On 2025-08-27 15:57:01 [+0200], Miroslav Lichvar wrote:
> On Tue, Aug 26, 2025 at 02:59:12PM +0200, Sebastian Andrzej Siewior wrote:
> > The benchmark is about > 1k packets/ second while in reality you have
> > less than 20 packets a second.
> 
> I don't want to argue about which use case is more important, but it's
> normal for NTP servers to receive requests at much higher rates than
> that. In some countries, public servers get hundreds of thousands of
> packets per second. A server in a local network may have clients
> polling 128 times per second each.

There might be a misunderstanding here.

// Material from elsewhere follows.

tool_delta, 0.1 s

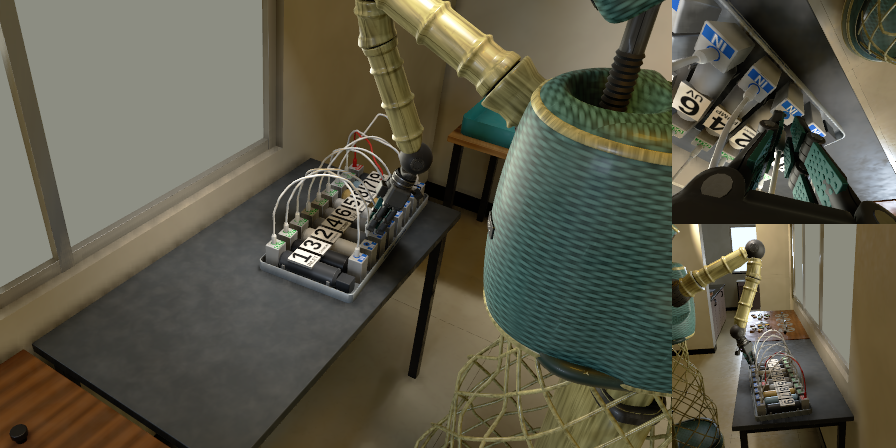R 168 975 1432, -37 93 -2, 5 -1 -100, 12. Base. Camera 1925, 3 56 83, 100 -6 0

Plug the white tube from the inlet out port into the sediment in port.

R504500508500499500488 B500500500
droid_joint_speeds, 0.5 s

You can't receive 1k packets a
second and each one with a HW timestamp for PTP. This does not work.
SW timestamps more likely.

> Anyway, if anyone is still interested in finding out the cause of
> the regression, there is a thing I forgot to mention for the
> reproducer using ntpperf. chronyd needs to be configured with a larger
> clientloglimit (e.g. clientloglimit 100000000), otherwise it won't be
> able to respond to the large number of clients in interleaved mode
> with a HW TX timestamp. The chronyc serverstats report would show
> that. It should look like the outputs I posted here before.

How does this work with HW timestamps vs SW? I can't believe that 1k
packets are sent and all of them receive a HW timestamp.